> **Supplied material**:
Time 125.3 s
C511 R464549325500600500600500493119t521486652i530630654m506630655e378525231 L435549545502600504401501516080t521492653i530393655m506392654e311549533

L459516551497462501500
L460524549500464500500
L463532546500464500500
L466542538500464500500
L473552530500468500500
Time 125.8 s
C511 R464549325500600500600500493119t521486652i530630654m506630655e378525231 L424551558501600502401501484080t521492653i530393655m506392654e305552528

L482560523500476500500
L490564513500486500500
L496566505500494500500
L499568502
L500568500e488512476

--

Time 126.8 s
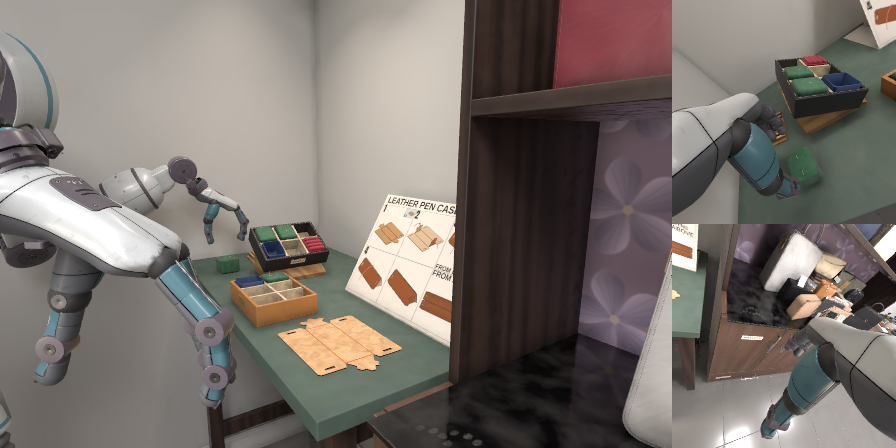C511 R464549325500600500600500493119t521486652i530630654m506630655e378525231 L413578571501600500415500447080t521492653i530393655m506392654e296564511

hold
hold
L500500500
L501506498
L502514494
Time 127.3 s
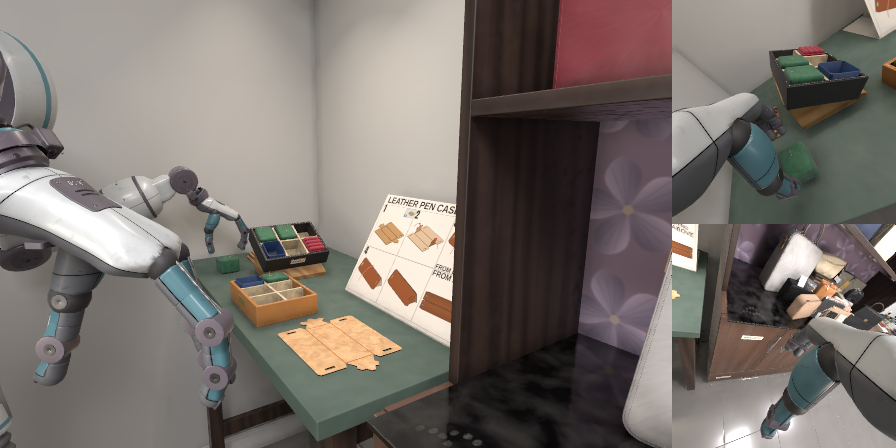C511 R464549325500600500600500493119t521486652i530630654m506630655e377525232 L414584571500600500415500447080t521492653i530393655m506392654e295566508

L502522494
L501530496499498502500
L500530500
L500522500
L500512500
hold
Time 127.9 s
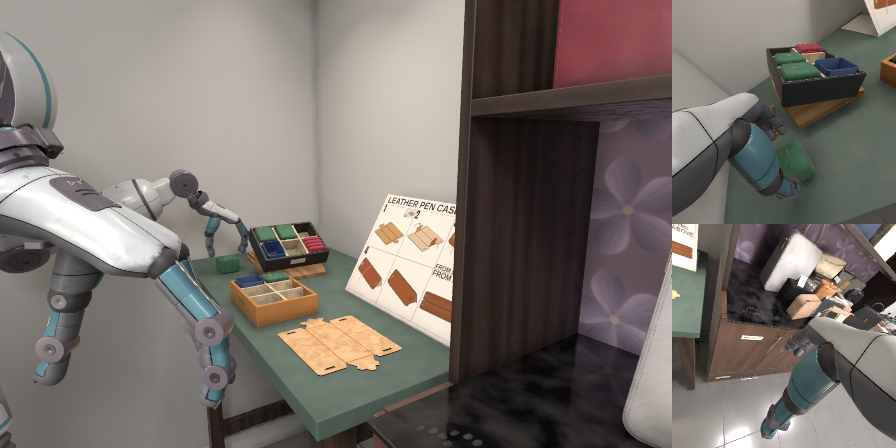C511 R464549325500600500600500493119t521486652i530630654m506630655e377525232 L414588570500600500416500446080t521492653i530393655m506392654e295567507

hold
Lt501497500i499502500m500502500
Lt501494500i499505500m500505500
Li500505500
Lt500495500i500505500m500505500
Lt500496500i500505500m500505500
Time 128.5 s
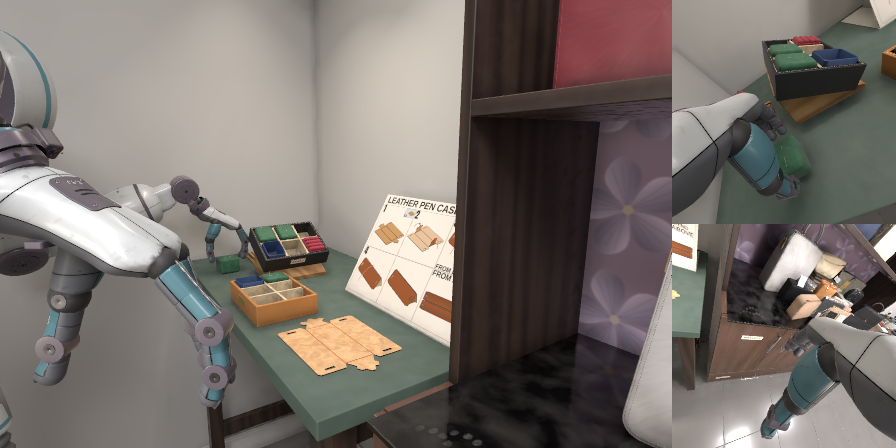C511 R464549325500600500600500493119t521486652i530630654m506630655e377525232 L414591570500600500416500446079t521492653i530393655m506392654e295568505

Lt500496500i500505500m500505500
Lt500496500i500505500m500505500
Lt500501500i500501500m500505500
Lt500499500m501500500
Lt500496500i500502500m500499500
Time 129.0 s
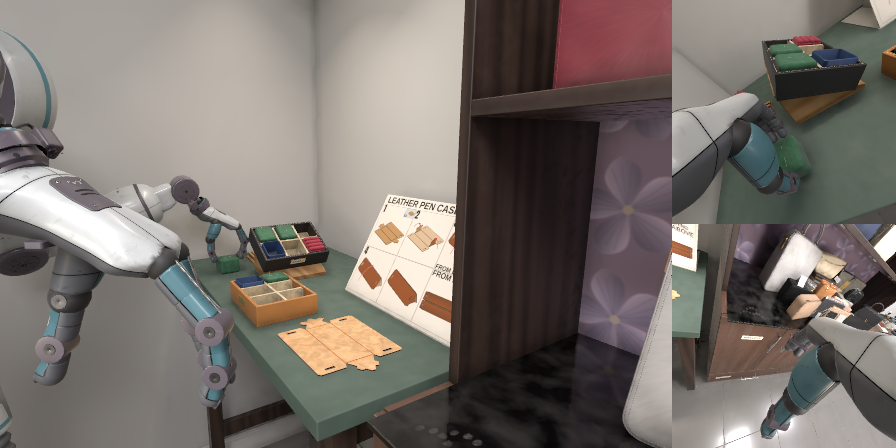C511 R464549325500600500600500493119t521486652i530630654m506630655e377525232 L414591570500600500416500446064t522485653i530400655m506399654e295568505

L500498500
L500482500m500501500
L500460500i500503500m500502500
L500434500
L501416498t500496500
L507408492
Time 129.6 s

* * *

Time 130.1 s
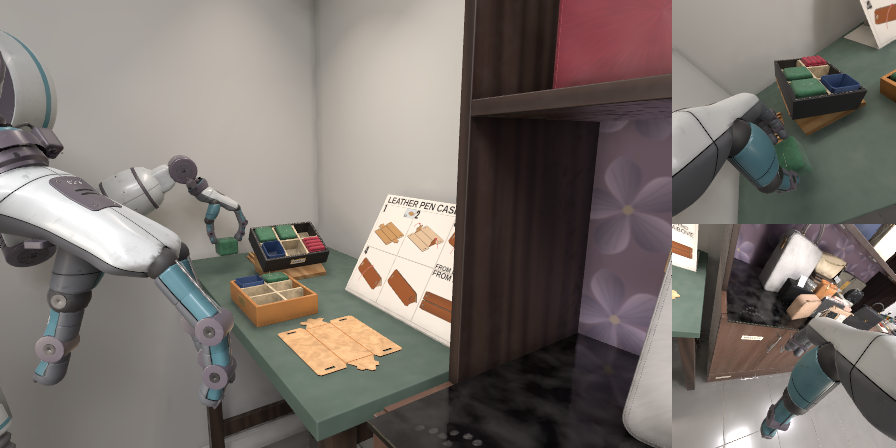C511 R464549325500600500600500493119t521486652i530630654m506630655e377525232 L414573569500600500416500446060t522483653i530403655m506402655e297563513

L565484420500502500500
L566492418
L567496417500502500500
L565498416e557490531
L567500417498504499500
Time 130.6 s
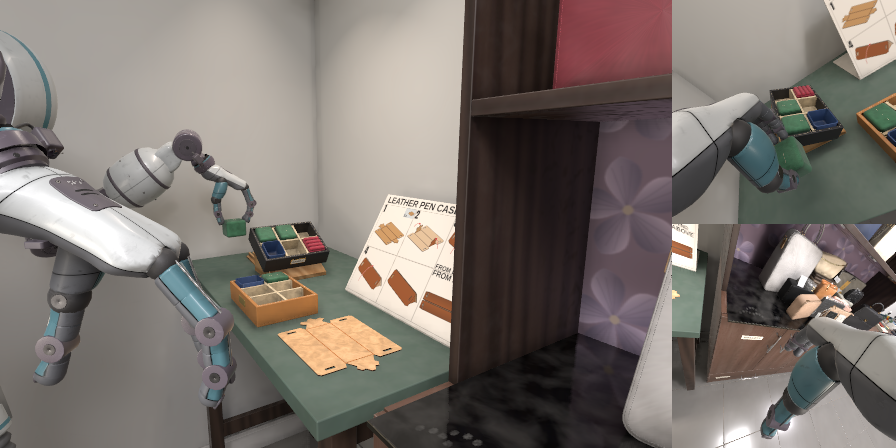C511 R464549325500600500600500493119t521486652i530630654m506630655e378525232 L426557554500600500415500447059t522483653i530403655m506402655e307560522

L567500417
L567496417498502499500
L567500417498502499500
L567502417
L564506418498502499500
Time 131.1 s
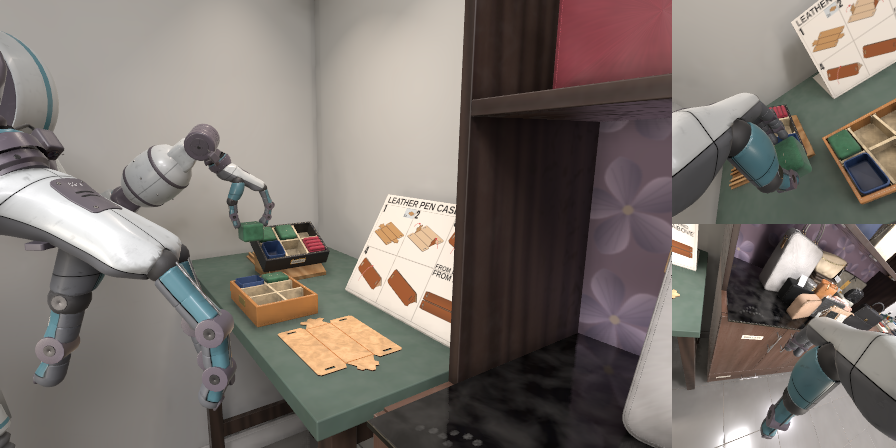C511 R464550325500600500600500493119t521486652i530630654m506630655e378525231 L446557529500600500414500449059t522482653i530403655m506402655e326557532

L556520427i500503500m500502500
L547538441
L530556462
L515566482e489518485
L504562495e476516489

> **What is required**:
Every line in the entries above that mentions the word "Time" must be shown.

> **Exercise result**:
Time 125.3 s
Time 125.8 s
Time 126.8 s
Time 127.3 s
Time 127.9 s
Time 128.5 s
Time 129.0 s
Time 129.6 s
Time 130.1 s
Time 130.6 s
Time 131.1 s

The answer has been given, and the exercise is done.